Crowe joined the SWH, departing for service in Serbia in February 1915. She was based at the hospital camps in Mladenavac and Kragujevac, treating a typhus epidemic. She was one of forty Scottish women medics who accompanied the Serbian Army during their "Great Retreat" across Albania fleeing from the invading Austrians. During the retreat, SWH nurse Caroline Toughill had her skull fractured when the car in which she was travelling fell off a cliff near the town of Rača. Crowe and a Serbian Major treated her in a nearby Red Cross camp, before she died from her injuries two days later and was buried at Leposavić. When Crowe reached the coast in Albania she travelled through Italy and France by boat and train to get back to Scotland. She had returned home by late December 1915.

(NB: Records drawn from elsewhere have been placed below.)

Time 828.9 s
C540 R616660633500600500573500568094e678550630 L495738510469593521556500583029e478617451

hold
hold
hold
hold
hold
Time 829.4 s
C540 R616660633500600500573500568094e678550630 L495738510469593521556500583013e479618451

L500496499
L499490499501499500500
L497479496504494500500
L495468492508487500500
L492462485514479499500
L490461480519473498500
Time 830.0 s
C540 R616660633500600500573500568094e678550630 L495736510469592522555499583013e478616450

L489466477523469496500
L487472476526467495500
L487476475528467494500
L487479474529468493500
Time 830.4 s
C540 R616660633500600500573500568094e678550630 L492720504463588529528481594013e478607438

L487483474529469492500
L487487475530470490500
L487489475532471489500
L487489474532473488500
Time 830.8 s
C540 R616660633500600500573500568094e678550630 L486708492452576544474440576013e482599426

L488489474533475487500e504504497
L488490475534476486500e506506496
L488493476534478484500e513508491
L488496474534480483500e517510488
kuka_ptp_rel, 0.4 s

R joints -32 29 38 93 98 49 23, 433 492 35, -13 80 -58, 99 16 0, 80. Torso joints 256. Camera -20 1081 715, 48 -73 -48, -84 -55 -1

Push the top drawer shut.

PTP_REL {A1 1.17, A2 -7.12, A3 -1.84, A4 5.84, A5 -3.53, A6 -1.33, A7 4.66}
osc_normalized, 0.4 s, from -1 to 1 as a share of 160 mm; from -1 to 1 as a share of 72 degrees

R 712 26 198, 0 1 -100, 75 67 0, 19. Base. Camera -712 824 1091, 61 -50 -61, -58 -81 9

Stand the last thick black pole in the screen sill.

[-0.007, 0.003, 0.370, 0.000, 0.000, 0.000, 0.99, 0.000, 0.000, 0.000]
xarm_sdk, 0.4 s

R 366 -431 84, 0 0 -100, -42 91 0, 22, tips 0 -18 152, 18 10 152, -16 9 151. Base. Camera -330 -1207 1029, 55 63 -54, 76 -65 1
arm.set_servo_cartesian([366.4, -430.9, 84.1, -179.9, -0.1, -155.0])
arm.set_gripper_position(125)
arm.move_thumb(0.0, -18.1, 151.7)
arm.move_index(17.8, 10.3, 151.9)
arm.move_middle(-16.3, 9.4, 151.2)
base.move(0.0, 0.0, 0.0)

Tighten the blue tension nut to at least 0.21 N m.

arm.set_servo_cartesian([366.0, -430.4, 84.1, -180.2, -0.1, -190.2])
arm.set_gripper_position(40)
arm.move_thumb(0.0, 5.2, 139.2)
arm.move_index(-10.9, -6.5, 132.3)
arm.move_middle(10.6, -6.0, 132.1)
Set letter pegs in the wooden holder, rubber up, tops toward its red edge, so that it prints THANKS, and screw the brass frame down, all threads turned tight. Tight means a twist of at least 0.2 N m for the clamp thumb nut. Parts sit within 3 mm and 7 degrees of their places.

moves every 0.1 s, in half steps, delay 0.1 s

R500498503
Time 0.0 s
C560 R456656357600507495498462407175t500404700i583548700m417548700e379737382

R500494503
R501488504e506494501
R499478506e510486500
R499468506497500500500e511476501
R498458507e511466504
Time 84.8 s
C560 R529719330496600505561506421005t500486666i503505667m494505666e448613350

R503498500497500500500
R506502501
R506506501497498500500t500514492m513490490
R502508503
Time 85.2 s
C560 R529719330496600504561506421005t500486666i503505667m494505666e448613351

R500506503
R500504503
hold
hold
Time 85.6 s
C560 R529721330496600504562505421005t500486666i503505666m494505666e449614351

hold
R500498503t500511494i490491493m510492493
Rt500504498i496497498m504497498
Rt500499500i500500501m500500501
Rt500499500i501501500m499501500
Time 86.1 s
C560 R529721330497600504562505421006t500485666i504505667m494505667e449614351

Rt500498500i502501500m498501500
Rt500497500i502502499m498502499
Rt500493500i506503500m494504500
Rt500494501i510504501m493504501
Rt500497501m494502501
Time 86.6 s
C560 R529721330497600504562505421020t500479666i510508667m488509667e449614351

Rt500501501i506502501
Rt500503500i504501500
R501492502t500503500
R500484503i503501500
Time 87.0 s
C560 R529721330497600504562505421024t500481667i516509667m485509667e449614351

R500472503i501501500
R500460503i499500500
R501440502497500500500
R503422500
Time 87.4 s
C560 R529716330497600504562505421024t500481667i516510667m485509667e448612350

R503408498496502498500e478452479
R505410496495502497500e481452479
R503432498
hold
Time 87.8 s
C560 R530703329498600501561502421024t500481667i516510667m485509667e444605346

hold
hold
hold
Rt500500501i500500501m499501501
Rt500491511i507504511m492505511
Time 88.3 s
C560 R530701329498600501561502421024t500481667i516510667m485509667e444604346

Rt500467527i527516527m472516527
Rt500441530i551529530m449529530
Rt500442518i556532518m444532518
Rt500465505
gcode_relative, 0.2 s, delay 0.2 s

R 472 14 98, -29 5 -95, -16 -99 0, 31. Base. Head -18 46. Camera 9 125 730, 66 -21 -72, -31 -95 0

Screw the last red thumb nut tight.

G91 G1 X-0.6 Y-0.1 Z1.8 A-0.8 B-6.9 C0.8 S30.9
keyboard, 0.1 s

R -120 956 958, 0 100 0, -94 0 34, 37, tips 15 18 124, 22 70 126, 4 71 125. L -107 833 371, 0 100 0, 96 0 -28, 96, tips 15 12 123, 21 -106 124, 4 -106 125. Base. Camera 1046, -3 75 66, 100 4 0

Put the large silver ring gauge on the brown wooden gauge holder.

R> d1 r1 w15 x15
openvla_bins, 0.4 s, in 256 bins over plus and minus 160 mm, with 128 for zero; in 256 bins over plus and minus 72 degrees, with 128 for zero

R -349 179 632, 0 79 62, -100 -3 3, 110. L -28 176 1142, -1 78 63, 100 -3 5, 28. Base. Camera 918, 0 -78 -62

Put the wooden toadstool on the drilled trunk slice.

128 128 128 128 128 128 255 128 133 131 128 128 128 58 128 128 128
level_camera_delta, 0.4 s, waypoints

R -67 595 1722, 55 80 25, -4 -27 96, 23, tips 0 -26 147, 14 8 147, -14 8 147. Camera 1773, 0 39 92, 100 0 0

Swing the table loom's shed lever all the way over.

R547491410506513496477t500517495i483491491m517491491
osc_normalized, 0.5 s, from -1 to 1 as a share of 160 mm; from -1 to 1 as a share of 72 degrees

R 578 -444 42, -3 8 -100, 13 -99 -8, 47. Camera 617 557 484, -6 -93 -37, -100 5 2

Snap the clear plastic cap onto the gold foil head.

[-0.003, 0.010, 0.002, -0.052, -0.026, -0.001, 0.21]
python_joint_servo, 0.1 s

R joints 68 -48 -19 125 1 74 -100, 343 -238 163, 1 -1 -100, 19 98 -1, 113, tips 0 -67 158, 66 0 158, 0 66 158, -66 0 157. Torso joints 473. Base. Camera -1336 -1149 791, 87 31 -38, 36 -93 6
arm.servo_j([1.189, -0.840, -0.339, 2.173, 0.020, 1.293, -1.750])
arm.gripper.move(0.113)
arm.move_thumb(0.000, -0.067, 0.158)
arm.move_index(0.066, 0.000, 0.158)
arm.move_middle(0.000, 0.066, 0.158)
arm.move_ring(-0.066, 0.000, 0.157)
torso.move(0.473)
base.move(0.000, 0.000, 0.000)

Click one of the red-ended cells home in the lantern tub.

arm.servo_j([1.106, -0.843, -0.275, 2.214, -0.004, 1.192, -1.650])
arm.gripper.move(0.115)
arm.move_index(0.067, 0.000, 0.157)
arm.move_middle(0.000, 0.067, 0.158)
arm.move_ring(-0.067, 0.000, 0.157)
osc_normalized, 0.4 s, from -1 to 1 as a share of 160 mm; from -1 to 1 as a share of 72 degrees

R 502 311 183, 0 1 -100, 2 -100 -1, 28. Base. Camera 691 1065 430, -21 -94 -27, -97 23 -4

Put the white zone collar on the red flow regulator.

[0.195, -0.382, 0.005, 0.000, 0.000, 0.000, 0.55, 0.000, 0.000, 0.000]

Crowe next travelled to nurse in the Russian Empire from 1916, nursing in Saint Petersburg, Kursk and Kazan, and was in Russia during the Russian Revolution in 1917. She took photographs to record her experiences, with an annotation of "Passport Photograph required under Bolshevik Rule" on one of her images. She also learned to speak the Russian language.

After the war, she returned to work at the Nobel Enterprises Explosives Factory until her retirement in 1943., when her employers presented her with what the Falkirk Herald described as a "handsome gift. The same article also described in detail her experience in Serbia and Russia, where she supported the British Armoured Car Unit as their only Sister. Crowe also joined a newly formed Russian nurses' organisation, and in Great Britain was a founder member of the Royal College of Nursing.

Crowe died in 1973.

== Legacy ==
Crowe was featured in WW100 Scotland and was commemorated at a "ceremony saluting the pioneering Scots nurses of World War I" during 2017.